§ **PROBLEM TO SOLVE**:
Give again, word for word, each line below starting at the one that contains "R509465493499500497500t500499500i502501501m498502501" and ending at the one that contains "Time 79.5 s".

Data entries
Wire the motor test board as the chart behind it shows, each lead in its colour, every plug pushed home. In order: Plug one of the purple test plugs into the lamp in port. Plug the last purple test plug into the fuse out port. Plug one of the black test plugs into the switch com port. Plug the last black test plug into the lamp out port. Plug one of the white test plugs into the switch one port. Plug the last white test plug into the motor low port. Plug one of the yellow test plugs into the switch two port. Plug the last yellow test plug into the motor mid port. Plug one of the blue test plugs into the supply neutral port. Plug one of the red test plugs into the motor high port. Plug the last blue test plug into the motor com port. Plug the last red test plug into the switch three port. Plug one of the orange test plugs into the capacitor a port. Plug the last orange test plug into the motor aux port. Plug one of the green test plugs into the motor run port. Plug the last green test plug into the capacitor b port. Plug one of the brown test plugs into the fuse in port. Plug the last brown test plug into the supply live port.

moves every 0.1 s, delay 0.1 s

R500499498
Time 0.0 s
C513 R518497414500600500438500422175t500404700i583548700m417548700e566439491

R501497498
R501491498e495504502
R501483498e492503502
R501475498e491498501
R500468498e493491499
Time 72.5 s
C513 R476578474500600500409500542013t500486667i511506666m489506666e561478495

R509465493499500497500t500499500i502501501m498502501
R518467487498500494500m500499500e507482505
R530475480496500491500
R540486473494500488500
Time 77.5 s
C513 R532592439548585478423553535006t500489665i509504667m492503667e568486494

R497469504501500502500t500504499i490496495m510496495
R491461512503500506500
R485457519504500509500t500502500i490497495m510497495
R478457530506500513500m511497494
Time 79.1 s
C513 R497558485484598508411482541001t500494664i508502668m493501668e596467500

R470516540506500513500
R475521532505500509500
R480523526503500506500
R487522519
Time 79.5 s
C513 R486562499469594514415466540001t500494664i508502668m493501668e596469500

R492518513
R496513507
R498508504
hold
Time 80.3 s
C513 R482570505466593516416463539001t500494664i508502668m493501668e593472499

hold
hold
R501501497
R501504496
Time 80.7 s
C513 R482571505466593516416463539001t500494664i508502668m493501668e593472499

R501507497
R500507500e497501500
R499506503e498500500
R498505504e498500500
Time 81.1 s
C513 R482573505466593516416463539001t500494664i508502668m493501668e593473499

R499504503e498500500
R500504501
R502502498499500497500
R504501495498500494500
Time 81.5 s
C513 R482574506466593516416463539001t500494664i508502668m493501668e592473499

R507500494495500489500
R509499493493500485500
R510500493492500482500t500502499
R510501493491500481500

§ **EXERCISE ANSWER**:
R509465493499500497500t500499500i502501501m498502501
R518467487498500494500m500499500e507482505
R530475480496500491500
R540486473494500488500
Time 77.5 s
C513 R532592439548585478423553535006t500489665i509504667m492503667e568486494

R497469504501500502500t500504499i490496495m510496495
R491461512503500506500
R485457519504500509500t500502500i490497495m510497495
R478457530506500513500m511497494
Time 79.1 s
C513 R497558485484598508411482541001t500494664i508502668m493501668e596467500

R470516540506500513500
R475521532505500509500
R480523526503500506500
R487522519
Time 79.5 s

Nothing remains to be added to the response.